Volunteers will be asked to provide once a fecal sample, taken from the first daily defecation, which will be analyzed for fecal microbiota composition. They will also undergo a Breath gases day profile in order to evaluate the effect of inulin consumption on colonic fermentation and breath-gases production. These two analyses (fecal samples microbial composition and breath-gases production) will serve to characterize the volunteers' gut microbiota composition and functionality. In detail, during the 48-h before the fecal and breath samples collections, volunteers will be asked to avoid a high level of fiber and (poly)phenols (to facilitate adherence to the dietary restrictions, a list of permitted and forbidden foods will be supplied. To check dietary compliance, a 2- days dietary record of the 2 days prior to each sampling day will be used.

The morning of the first treatment, volunteers will arrive, after an overnight fast, and they will deliver the fresh fecal sample. After that, one sample of forced end-expiratory samples of alveolar air will be collected. Then, they will be given a standardized test breakfast consisting of 12 g of food extract of chicory inulin fractions dissolved into 250 g water and a fermentable fiber-free, (poly)phenol-free, nutritionally-balanced solid meal. They will be asked to consume the entire breakfast within 15 minutes. At hourly intervals for 11 hours after breakfast, forced end-expiratory samples of alveolar air will be collected. During the whole test, all subjects will refrain from smoking, sleeping, exercising and eating foods or meals other than the ones provided by the staff. Five hours after starting the test, volunteers will eat a fermentable fiber-free nutritionally-balanced standardized lunch provided by the study staff.

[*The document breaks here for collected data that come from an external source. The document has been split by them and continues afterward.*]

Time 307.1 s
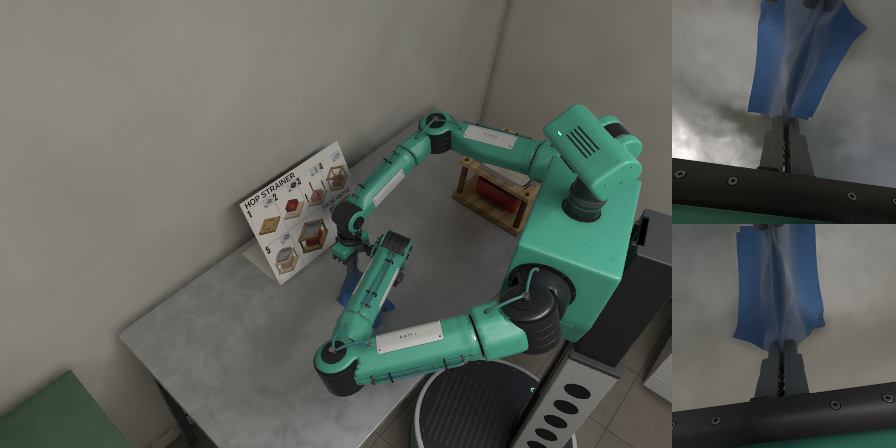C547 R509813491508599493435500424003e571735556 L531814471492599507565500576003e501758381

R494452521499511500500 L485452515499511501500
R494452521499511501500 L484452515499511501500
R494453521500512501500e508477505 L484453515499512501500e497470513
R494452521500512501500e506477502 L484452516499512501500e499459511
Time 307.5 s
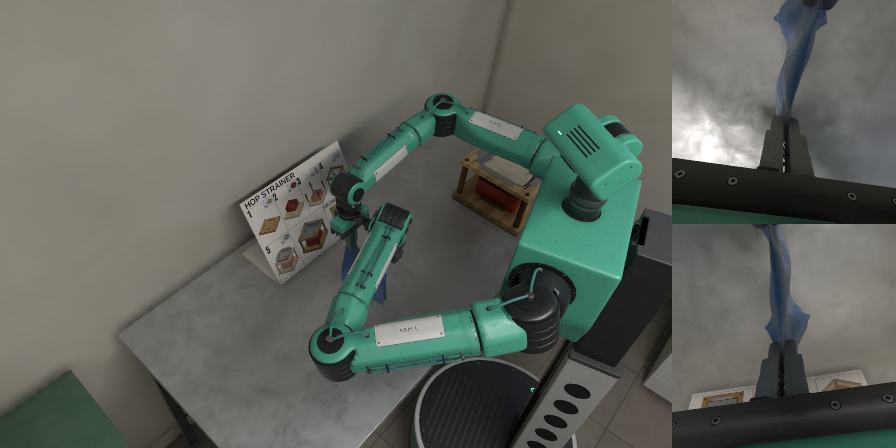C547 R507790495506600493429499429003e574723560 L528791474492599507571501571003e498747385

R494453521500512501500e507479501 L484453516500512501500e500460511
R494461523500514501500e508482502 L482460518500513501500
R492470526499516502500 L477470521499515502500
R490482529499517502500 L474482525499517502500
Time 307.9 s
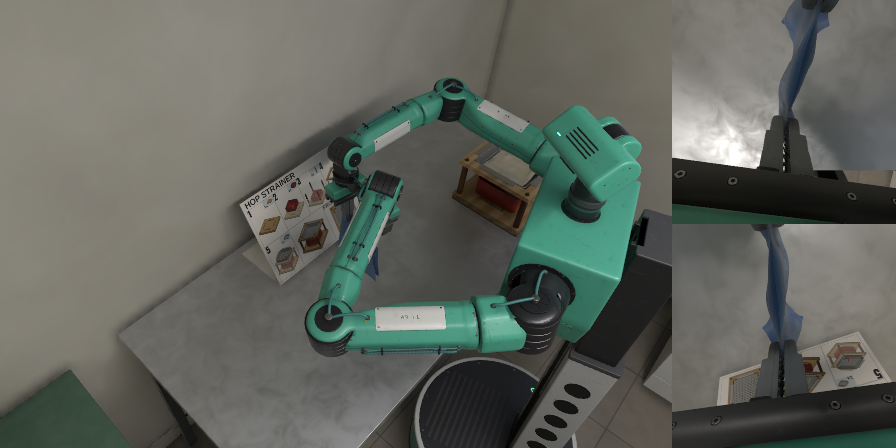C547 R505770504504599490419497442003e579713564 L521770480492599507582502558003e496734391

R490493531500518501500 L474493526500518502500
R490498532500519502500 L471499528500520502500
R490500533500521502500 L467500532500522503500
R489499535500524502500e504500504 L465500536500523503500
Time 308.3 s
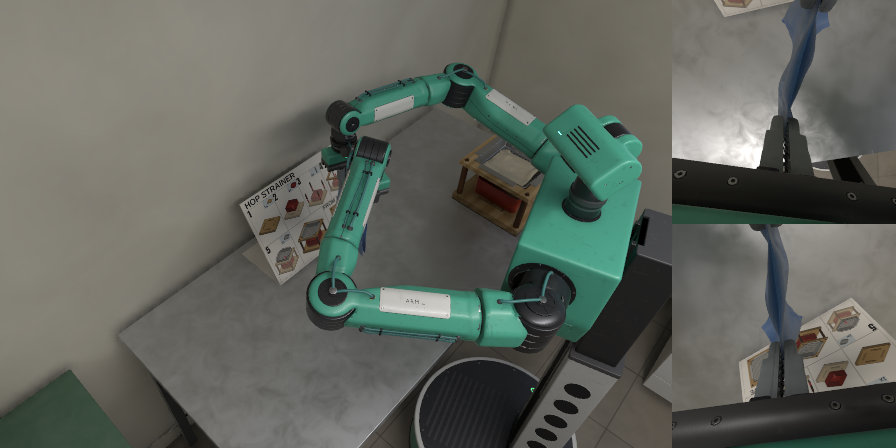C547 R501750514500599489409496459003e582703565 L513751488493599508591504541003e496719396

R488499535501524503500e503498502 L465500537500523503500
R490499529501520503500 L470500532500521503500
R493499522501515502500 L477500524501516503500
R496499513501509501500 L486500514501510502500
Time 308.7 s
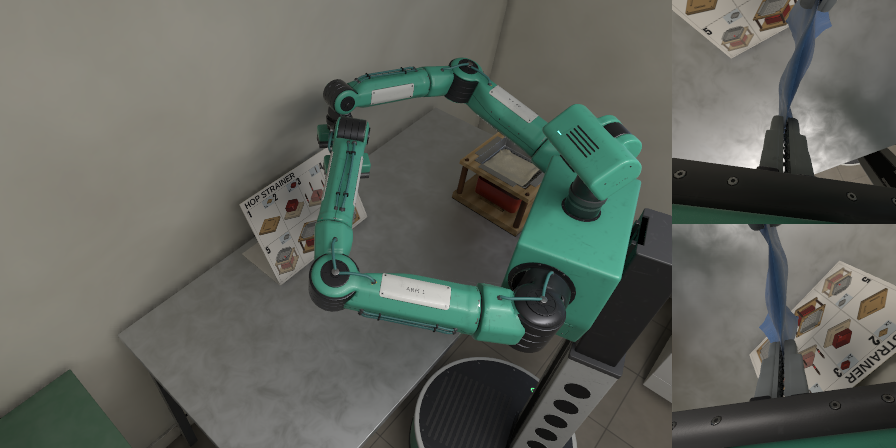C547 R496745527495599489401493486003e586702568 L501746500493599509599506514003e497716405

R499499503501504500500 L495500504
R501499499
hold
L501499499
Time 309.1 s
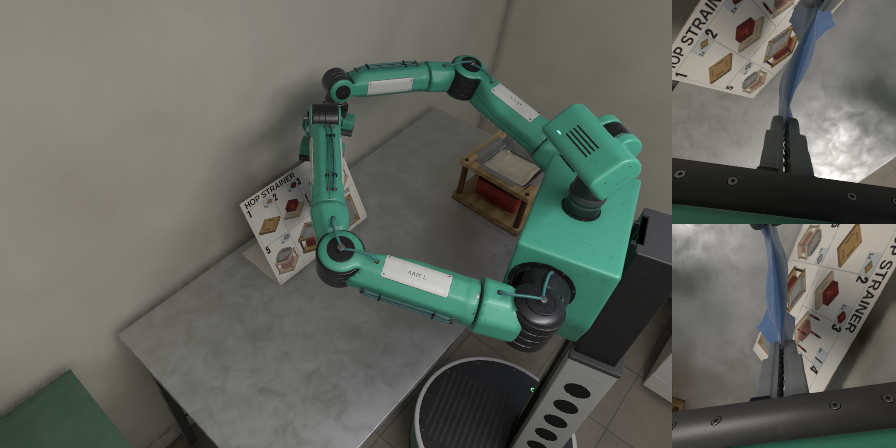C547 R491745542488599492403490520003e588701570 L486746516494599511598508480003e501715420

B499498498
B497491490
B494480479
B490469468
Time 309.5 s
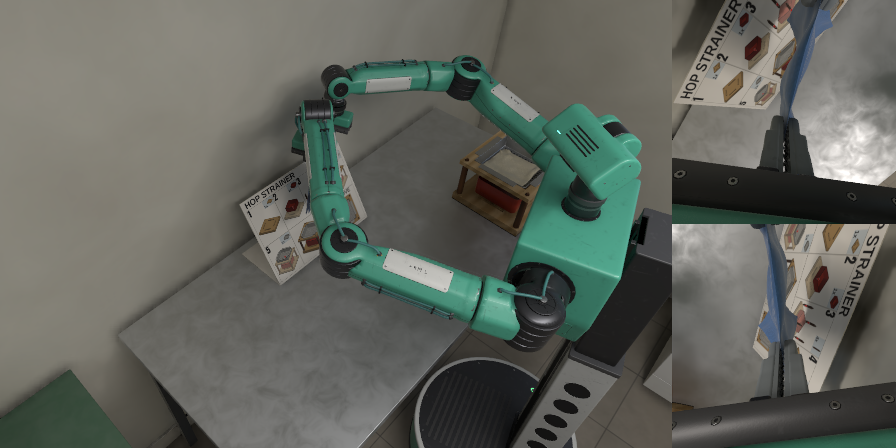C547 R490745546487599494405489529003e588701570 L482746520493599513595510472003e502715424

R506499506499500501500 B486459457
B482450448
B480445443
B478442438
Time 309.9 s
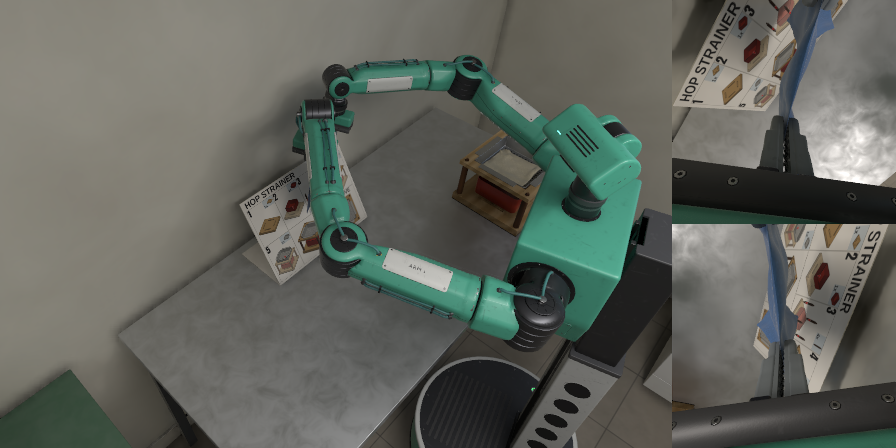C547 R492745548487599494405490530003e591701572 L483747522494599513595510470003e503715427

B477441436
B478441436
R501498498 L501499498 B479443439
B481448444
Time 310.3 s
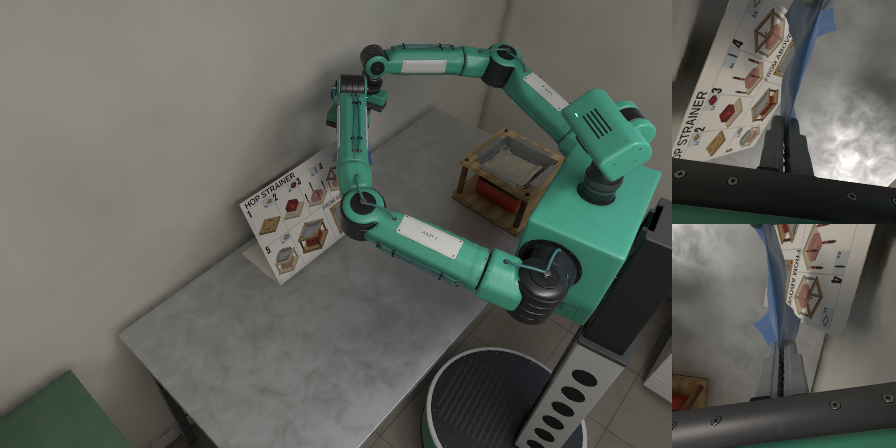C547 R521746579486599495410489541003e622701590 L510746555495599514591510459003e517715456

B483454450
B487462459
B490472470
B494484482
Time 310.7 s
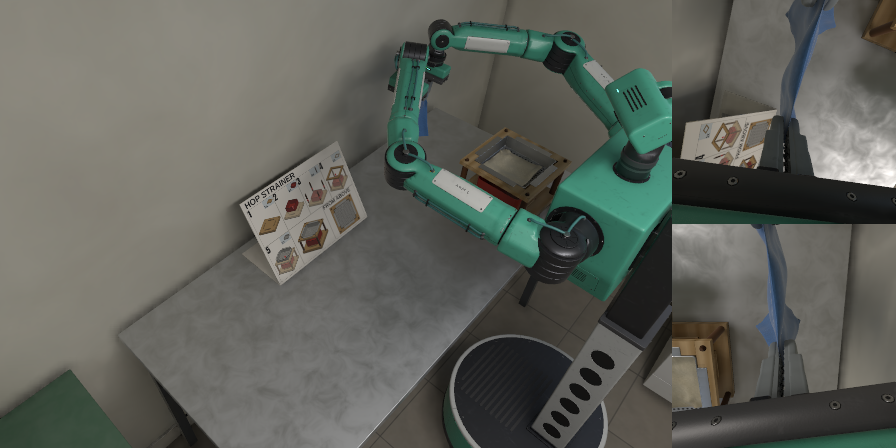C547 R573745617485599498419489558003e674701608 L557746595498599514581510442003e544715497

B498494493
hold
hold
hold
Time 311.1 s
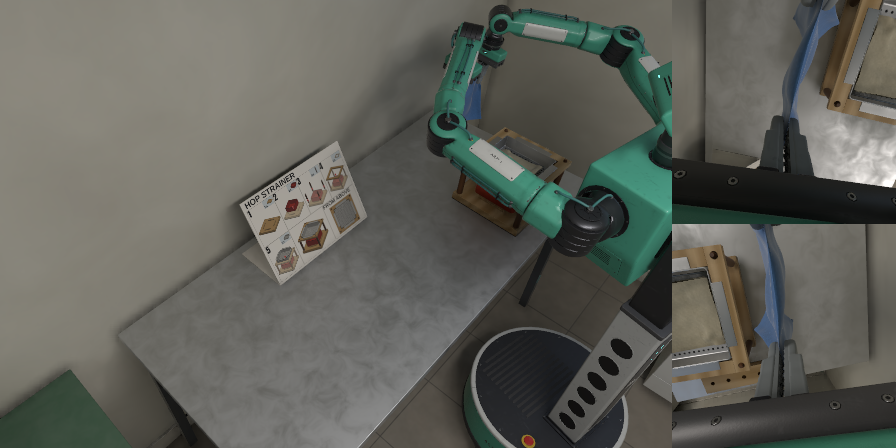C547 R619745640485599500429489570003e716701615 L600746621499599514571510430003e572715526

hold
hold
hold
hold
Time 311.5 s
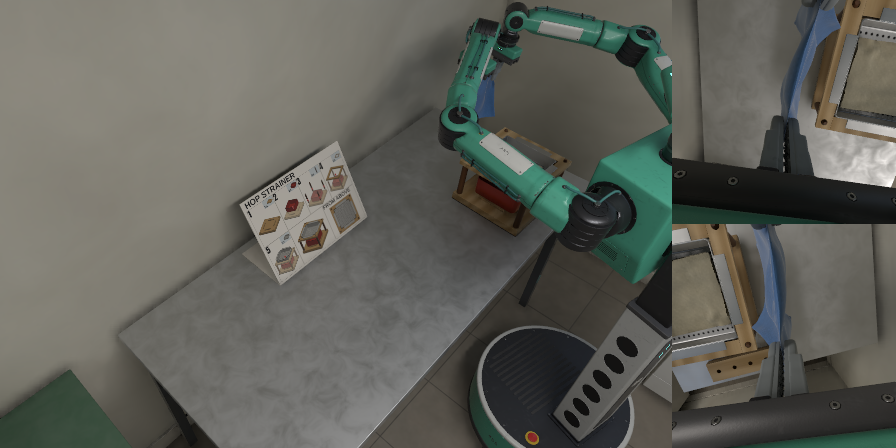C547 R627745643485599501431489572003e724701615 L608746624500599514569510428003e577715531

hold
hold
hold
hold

Subsequently, on three distinct occasions and with one-week wash-out between different treatments, each participant will randomly consume a dose of flavan-3-ol rich extracts. Each test day, participants, after fasting baseline urine collection, will receive the dose of one of the food extract rich in flavan-3-ols (1 mmol of PVL precursors) dissolved into 200 mL of water. Then, the same standardized breakfast (pre-packaged (poly)phenol-free snack) will be provided to subjects. After breakfast, volunteers will be allowed to leave and to perform the successive urine collections on their own. Urine samples will be collected at selected intervals of time along the 24 h following the extract ingestion. In addition, urine sampling will continue in a subgroup of volunteers for the successive 24 h to evaluate the evolution of metabotypes from 24 to 48h. This subgroup will be composed of the first 30 participants enrolled in the study.

Subjects will be asked to follow a (poly)phenol-poor diet 48-h before each test day and while sampling (to facilitate adherence to the dietary restrictions, a list of permitted and forbidden foods will be supplied; to check dietary compliance, a 3/4-days dietary record of the 2 days prior to each sampling day and of the sampling day(s), depending on the subgroup the subject belongs to, will be used.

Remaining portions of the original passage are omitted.